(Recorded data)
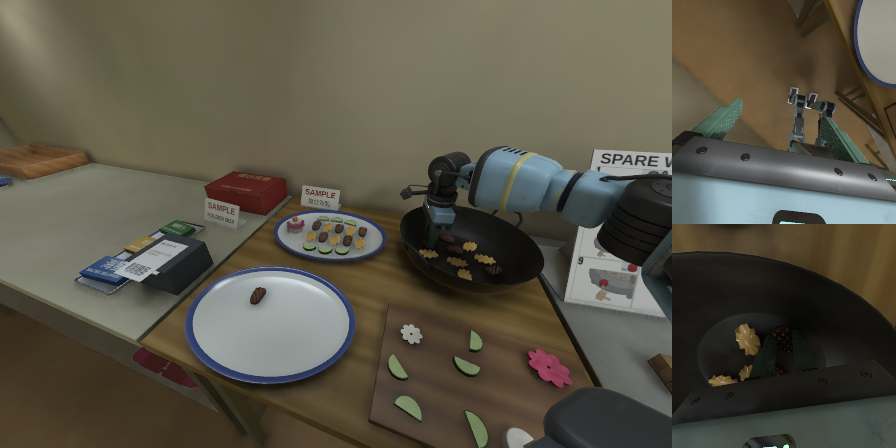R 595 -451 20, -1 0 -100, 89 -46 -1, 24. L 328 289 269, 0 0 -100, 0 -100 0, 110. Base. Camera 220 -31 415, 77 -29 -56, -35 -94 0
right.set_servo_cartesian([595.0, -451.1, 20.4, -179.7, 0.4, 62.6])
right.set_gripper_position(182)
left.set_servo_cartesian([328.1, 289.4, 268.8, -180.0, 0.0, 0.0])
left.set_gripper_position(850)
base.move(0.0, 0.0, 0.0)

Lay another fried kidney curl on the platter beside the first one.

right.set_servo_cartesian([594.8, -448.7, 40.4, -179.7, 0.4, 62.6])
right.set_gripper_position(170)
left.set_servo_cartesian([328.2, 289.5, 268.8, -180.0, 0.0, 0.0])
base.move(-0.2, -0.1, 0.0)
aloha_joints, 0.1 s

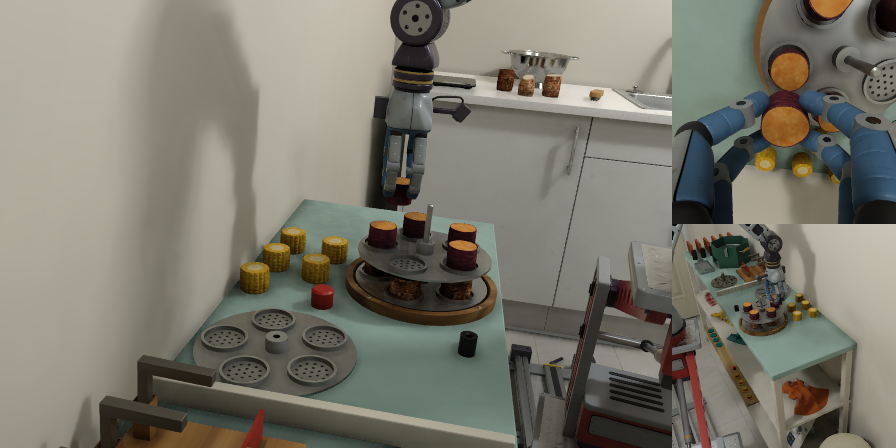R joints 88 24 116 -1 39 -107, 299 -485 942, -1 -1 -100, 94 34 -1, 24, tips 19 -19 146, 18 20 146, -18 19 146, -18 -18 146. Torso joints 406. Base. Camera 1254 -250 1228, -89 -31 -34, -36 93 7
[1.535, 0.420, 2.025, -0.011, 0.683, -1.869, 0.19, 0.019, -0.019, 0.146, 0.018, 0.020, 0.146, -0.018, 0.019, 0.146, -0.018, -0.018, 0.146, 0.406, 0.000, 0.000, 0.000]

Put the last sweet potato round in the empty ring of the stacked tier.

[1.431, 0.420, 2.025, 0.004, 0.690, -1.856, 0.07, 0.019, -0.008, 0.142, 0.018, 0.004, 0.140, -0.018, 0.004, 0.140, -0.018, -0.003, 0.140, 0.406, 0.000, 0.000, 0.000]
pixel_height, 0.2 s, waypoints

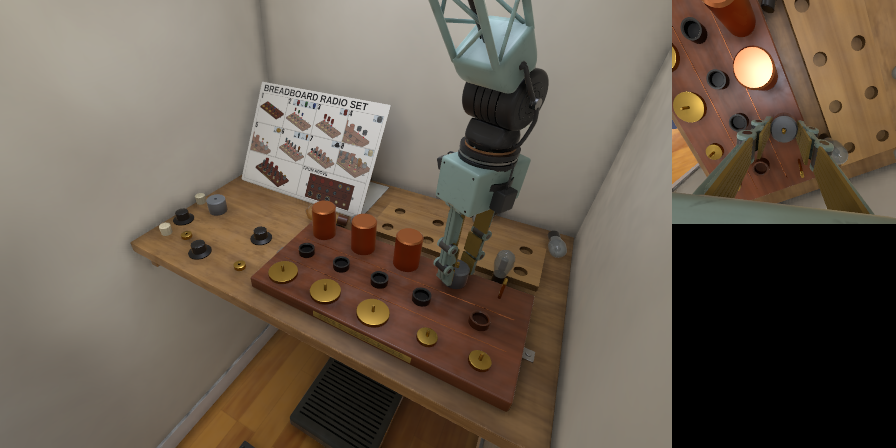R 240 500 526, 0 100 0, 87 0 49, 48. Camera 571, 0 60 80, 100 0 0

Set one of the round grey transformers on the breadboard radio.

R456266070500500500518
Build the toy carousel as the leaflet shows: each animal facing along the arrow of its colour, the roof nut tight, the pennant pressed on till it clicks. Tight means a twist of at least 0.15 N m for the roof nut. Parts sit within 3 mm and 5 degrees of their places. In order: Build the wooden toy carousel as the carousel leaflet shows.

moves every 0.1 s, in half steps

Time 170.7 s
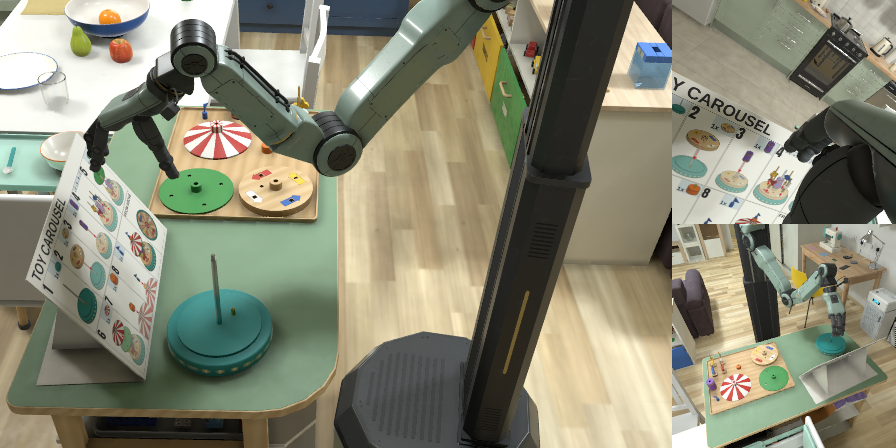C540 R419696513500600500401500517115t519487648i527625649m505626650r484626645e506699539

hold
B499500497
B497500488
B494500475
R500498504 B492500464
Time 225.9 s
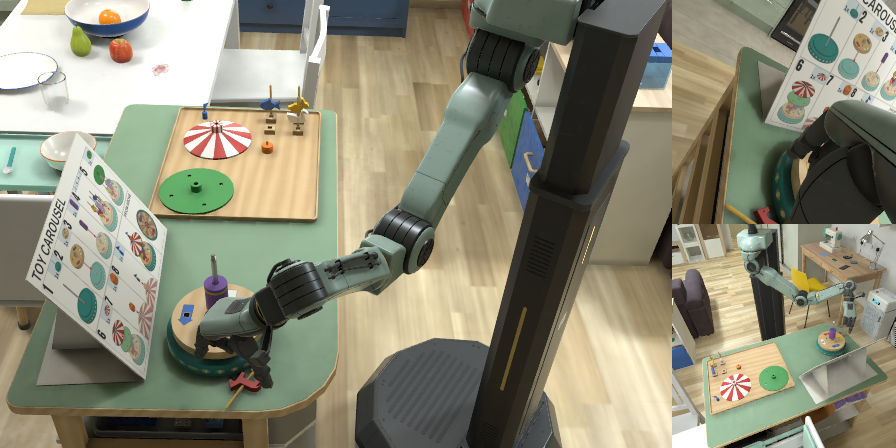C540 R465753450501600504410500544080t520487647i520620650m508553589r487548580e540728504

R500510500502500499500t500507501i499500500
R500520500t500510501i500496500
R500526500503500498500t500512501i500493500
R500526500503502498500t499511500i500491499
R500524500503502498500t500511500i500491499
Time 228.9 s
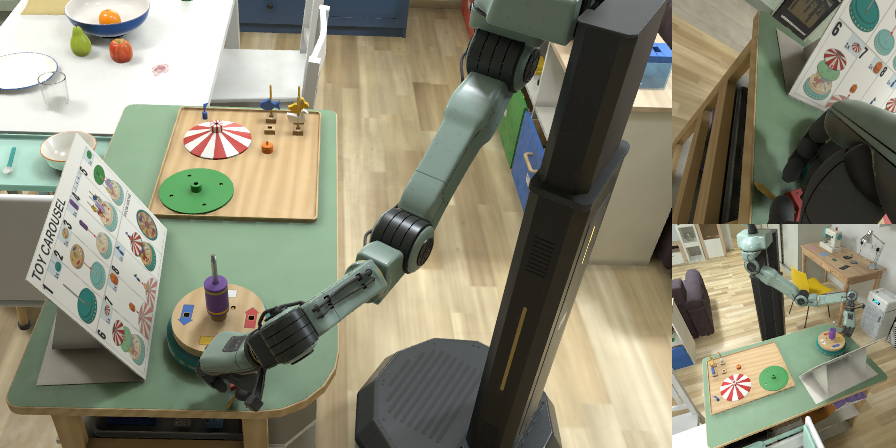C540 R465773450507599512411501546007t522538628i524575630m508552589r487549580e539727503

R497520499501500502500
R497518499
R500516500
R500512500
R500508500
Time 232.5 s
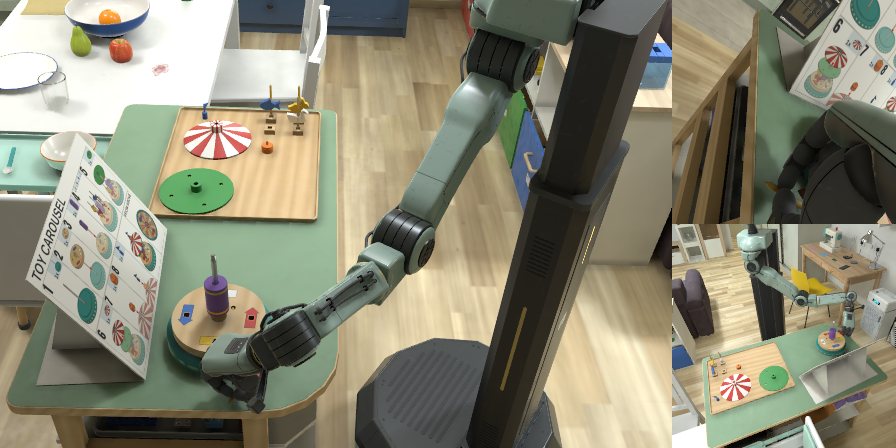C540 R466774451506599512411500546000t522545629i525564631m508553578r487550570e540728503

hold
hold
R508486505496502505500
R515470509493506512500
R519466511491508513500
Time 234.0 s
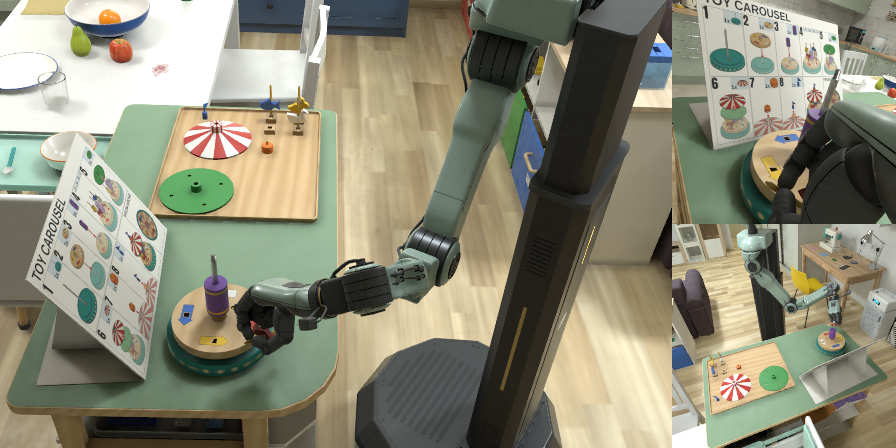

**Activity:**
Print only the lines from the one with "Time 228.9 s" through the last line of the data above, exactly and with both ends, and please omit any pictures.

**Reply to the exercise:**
Time 228.9 s
C540 R465773450507599512411501546007t522538628i524575630m508552589r487549580e539727503

R497520499501500502500
R497518499
R500516500
R500512500
R500508500
Time 232.5 s
C540 R466774451506599512411500546000t522545629i525564631m508553578r487550570e540728503

hold
hold
R508486505496502505500
R515470509493506512500
R519466511491508513500
Time 234.0 s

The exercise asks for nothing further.